Over 110 years ago, Norwegian explorer Roald Amundsen took three years to navigate his small, gasoline-powered ship across the icy northern rim of the Western Hemisphere.
It will take the Crystal Serenity less than a month.
The Serenity left Seward Aug. 16 on a 32-day, 900-mile journey through the Northwest Passage.
The loss of Arctic ice cover in recent years has transformed the waters along the coasts of Canada and Alaska into a navigable route, increasing shipping and commercial traffic. (Click here to see the ice conditions in real time).
But less ice doesn’t necessarily mean worry-free travel. Plowing a mammoth cruise ship big enough to house a casino, a movie theater, six restaurants and a driving range through these polar waters will be no easy feat.

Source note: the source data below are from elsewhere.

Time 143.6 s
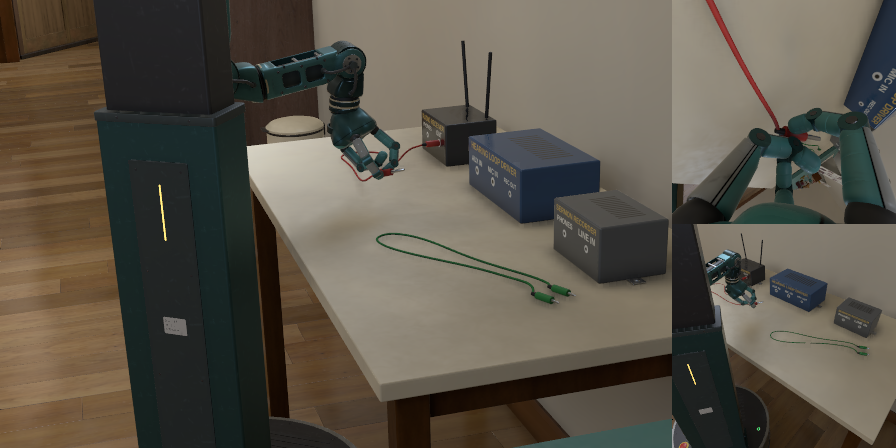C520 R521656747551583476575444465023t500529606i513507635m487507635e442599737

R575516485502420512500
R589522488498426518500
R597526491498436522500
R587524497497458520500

“The Northwest Passage is full of islands and is quite circuitous. You have to work through not just the ice but the islands as well,” said Roger Rufe, former vice admiral of the U.S. Coast Guard, on a press call.

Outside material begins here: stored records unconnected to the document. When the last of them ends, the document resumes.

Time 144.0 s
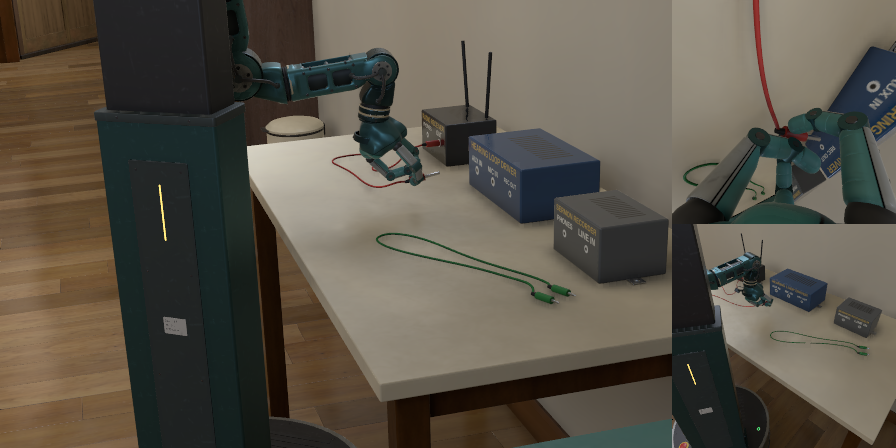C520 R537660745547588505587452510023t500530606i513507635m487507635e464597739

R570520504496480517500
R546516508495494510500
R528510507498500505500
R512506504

“There are poor nautical charts in the Arctic as a whole because it hasn’t been surveyed for depth or hazards for years.”
That’s why executives at California-based Crystal hired a seasoned expedition leader to guide them through the planning process. For the past two years, Tim Soper, founder of Expedition Voyage Consultants, has worked with Crystal to assemble an expedition team and plan logistics for the trip.
The RRS Ernest Shackleton —a logistics and research ship operated by the U.K.-government-funded British Antarctic Survey – will escort the Serenity through the passage, providing ice-breaking assistance as necessary. It will also carry two helicopters to scope out ice in the ship’s path and provide emergency support, oil-spill containment and, of course, sightseeing flights. The Serenity will burn a low-sulfur oil to reduce its carbon footprint.
“We have taken many extraordinary operational and equipment-related measures to ensure a safe voyage. The typical conditions along the planned route during the Arctic summer are substantially free of ice and within Crystal Serenity’s safe-operating parameters,” Crystal said in a statement.
Captain Birger J. Vorland, a Crystal Cruises veteran with 38 years’ experience as a mariner, will be in charge of the historic voyage. Vorland has worked with passenger ships for 28 years and has sailed around the world, including the Arctic waters around Svalbard.
“People read a lot about the Arctic, how the region is changing, and it’s an opportunity for them to see an incredibly special part of the world,” Soper said. “It’s a place that you need to experience to understand. The more people that experience it, the more ambassadors it has, which can only be a good thing for a region that we need to take care of.”